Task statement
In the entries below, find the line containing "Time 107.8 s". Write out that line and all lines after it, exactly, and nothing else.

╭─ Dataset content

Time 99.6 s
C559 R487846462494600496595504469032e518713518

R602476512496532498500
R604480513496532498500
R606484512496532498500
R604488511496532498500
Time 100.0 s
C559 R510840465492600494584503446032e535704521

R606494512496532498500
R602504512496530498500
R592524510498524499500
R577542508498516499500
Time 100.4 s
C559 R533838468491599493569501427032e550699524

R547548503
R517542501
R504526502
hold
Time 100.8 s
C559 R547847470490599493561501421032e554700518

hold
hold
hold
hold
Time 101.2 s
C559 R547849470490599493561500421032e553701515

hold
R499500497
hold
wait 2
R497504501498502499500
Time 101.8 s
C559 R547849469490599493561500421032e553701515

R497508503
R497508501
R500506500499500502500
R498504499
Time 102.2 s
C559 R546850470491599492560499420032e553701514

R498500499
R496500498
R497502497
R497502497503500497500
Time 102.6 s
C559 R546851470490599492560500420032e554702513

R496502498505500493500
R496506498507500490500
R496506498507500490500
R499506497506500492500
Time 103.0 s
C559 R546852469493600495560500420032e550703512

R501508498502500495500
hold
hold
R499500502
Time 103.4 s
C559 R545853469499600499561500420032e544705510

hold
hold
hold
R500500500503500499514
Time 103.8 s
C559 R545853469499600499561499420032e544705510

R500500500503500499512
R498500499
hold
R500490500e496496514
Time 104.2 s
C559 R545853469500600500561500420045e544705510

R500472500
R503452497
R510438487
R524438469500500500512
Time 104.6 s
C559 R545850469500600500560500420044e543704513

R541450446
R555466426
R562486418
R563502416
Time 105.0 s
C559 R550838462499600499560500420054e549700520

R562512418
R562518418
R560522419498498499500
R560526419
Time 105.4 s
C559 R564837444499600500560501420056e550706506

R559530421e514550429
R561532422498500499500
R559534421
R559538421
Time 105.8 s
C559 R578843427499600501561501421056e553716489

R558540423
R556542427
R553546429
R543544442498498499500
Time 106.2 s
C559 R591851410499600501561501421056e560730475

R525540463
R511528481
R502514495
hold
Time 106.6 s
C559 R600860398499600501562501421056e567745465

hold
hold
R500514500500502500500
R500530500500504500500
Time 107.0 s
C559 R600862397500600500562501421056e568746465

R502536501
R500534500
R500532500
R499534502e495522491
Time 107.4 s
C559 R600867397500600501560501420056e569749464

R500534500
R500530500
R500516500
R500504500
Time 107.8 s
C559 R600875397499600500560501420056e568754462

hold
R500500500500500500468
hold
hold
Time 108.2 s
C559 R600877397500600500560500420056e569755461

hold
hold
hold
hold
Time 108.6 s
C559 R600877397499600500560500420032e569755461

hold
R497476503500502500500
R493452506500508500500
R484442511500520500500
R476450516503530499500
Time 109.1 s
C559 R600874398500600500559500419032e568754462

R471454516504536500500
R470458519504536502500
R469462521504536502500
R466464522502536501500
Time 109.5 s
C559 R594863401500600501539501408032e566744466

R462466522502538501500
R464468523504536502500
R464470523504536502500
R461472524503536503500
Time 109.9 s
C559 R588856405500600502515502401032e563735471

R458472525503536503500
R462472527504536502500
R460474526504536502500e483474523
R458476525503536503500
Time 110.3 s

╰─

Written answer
Time 107.8 s
C559 R600875397499600500560501420056e568754462

hold
R500500500500500500468
hold
hold
Time 108.2 s
C559 R600877397500600500560500420056e569755461

hold
hold
hold
hold
Time 108.6 s
C559 R600877397499600500560500420032e569755461

hold
R497476503500502500500
R493452506500508500500
R484442511500520500500
R476450516503530499500
Time 109.1 s
C559 R600874398500600500559500419032e568754462

R471454516504536500500
R470458519504536502500
R469462521504536502500
R466464522502536501500
Time 109.5 s
C559 R594863401500600501539501408032e566744466

R462466522502538501500
R464468523504536502500
R464470523504536502500
R461472524503536503500
Time 109.9 s
C559 R588856405500600502515502401032e563735471

R458472525503536503500
R462472527504536502500
R460474526504536502500e483474523
R458476525503536503500
Time 110.3 s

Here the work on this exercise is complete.